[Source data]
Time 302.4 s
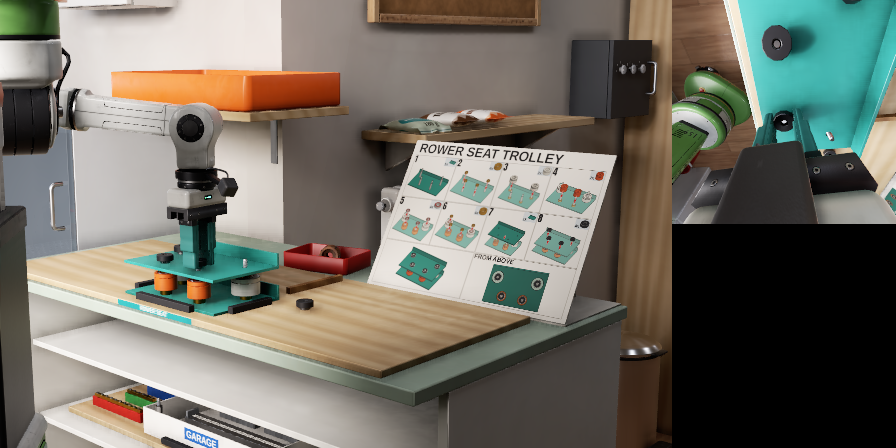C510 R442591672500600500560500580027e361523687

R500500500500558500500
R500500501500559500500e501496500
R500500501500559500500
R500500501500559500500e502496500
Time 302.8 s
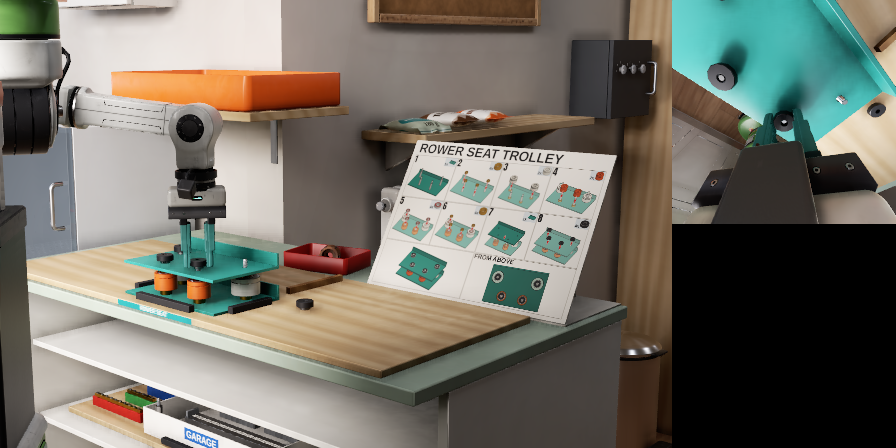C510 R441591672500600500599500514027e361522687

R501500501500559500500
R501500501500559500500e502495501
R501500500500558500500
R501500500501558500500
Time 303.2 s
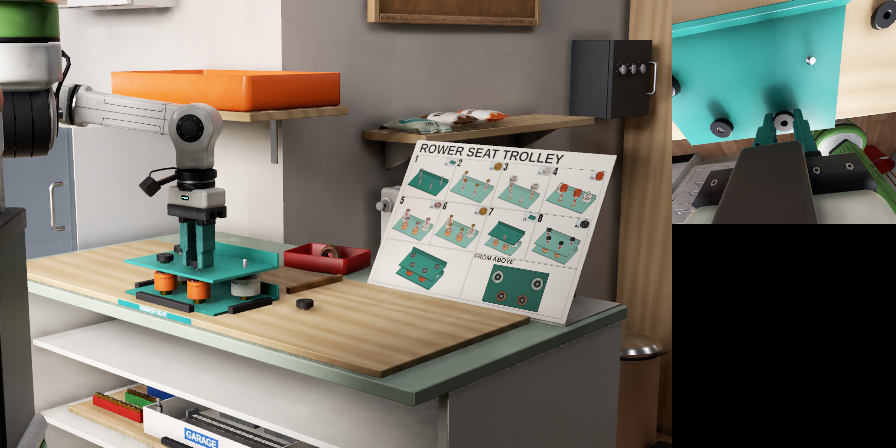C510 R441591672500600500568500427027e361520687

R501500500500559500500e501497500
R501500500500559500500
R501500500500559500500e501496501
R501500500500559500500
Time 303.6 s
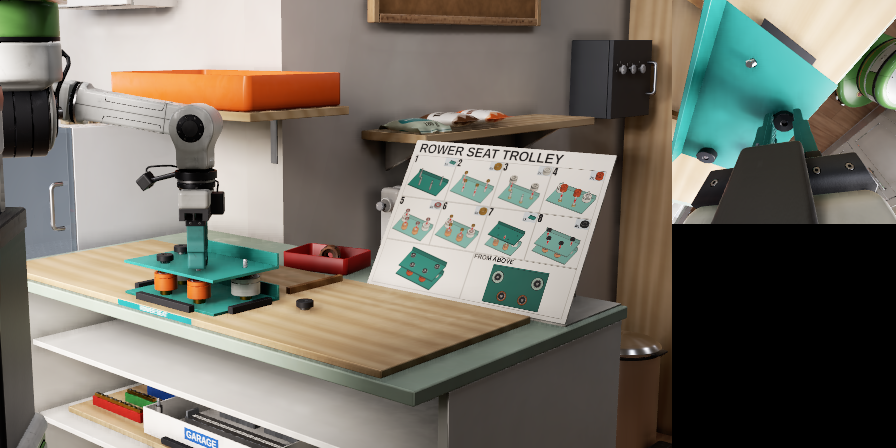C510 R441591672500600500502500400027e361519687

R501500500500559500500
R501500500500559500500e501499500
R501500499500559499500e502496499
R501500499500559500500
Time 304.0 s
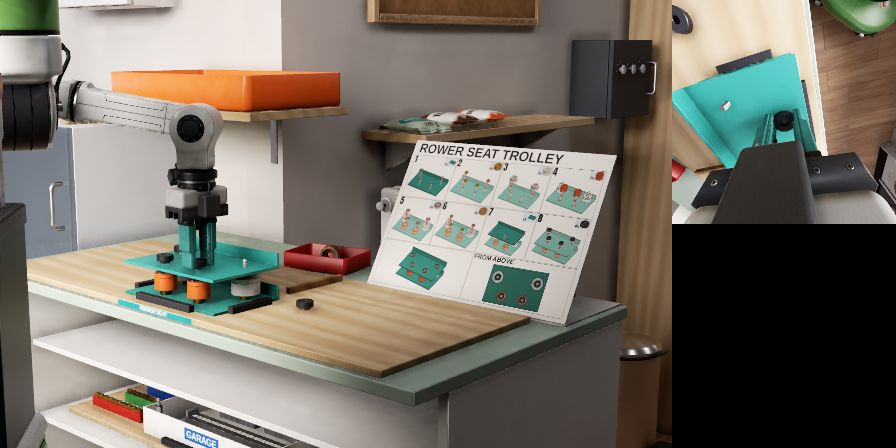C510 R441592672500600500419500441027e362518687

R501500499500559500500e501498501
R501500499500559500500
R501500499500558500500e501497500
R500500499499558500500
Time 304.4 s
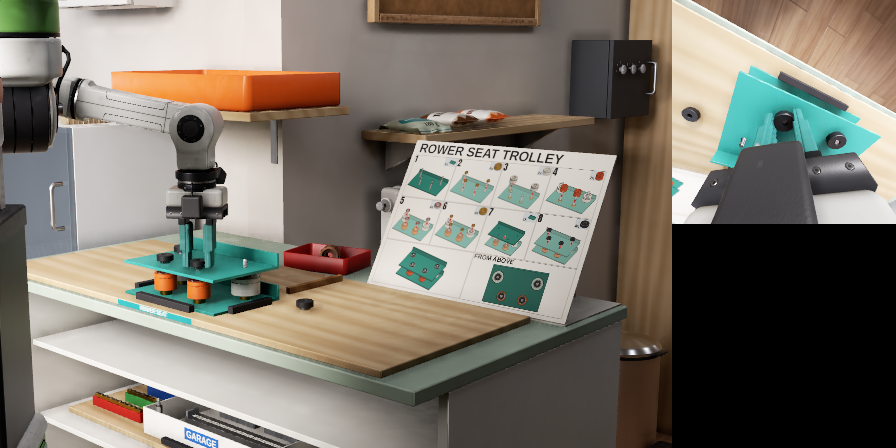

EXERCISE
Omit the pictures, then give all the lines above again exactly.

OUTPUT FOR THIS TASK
Time 302.4 s
C510 R442591672500600500560500580027e361523687

R500500500500558500500
R500500501500559500500e501496500
R500500501500559500500
R500500501500559500500e502496500
Time 302.8 s
C510 R441591672500600500599500514027e361522687

R501500501500559500500
R501500501500559500500e502495501
R501500500500558500500
R501500500501558500500
Time 303.2 s
C510 R441591672500600500568500427027e361520687

R501500500500559500500e501497500
R501500500500559500500
R501500500500559500500e501496501
R501500500500559500500
Time 303.6 s
C510 R441591672500600500502500400027e361519687

R501500500500559500500
R501500500500559500500e501499500
R501500499500559499500e502496499
R501500499500559500500
Time 304.0 s
C510 R441592672500600500419500441027e362518687

R501500499500559500500e501498501
R501500499500559500500
R501500499500558500500e501497500
R500500499499558500500
Time 304.4 s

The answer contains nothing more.